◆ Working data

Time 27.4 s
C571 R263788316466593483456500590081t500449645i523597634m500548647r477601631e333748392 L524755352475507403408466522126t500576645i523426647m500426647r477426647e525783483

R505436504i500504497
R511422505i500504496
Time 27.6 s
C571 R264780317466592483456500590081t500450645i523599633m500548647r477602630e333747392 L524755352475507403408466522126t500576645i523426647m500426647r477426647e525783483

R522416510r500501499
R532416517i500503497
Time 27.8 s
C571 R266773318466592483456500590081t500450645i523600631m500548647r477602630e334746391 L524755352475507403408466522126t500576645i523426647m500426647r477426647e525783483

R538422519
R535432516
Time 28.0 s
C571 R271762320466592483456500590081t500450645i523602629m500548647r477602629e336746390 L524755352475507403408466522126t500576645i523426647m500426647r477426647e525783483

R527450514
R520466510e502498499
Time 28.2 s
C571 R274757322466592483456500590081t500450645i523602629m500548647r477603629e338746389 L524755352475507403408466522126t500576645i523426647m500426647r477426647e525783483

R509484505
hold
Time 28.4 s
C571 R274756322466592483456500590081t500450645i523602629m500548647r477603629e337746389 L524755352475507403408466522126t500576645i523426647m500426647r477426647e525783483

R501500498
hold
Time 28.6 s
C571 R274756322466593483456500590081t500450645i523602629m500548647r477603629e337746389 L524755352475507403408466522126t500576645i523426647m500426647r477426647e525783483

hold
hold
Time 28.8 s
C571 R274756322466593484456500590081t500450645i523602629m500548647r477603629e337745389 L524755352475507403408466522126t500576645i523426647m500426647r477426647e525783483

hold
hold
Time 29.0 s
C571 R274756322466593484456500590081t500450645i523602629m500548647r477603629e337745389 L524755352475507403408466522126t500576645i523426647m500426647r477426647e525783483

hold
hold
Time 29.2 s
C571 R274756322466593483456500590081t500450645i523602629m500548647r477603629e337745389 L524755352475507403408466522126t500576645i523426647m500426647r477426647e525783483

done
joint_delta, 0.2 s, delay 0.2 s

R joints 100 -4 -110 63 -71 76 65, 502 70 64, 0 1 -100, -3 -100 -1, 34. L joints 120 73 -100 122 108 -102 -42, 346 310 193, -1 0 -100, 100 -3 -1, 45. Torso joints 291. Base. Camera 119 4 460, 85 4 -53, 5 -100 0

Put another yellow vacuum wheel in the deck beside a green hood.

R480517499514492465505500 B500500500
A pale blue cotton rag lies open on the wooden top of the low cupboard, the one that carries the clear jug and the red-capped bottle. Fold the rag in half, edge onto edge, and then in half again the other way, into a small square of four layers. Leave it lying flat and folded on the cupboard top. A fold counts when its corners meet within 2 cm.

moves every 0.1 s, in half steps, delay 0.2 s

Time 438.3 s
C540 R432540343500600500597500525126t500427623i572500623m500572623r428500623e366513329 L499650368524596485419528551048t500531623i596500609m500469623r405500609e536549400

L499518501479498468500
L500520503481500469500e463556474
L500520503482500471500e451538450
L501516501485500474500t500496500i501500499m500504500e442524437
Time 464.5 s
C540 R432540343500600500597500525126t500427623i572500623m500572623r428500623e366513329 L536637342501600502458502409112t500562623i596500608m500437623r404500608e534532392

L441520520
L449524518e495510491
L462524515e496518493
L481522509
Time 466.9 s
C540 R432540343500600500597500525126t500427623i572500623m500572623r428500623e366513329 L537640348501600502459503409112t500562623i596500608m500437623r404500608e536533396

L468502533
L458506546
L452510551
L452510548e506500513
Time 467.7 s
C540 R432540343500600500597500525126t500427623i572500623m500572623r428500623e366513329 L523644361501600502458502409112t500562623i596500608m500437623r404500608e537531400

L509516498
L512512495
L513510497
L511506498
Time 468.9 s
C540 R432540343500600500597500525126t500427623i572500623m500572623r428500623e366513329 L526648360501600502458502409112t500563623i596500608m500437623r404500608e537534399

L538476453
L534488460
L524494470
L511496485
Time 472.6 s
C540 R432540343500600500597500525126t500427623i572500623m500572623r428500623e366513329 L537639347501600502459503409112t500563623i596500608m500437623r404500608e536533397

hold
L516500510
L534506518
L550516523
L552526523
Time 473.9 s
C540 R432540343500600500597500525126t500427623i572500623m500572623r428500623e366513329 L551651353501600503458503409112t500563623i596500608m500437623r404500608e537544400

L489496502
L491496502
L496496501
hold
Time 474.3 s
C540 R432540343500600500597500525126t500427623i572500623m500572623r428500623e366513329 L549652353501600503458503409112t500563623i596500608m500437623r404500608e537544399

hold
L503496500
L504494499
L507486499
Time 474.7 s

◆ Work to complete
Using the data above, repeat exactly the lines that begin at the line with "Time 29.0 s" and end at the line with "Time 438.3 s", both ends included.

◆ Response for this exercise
Time 29.0 s
C571 R274756322466593484456500590081t500450645i523602629m500548647r477603629e337745389 L524755352475507403408466522126t500576645i523426647m500426647r477426647e525783483

hold
hold
Time 29.2 s
C571 R274756322466593483456500590081t500450645i523602629m500548647r477603629e337745389 L524755352475507403408466522126t500576645i523426647m500426647r477426647e525783483

done
joint_delta, 0.2 s, delay 0.2 s

R joints 100 -4 -110 63 -71 76 65, 502 70 64, 0 1 -100, -3 -100 -1, 34. L joints 120 73 -100 122 108 -102 -42, 346 310 193, -1 0 -100, 100 -3 -1, 45. Torso joints 291. Base. Camera 119 4 460, 85 4 -53, 5 -100 0

Put another yellow vacuum wheel in the deck beside a green hood.

R480517499514492465505500 B500500500
A pale blue cotton rag lies open on the wooden top of the low cupboard, the one that carries the clear jug and the red-capped bottle. Fold the rag in half, edge onto edge, and then in half again the other way, into a small square of four layers. Leave it lying flat and folded on the cupboard top. A fold counts when its corners meet within 2 cm.

moves every 0.1 s, in half steps, delay 0.2 s

Time 438.3 s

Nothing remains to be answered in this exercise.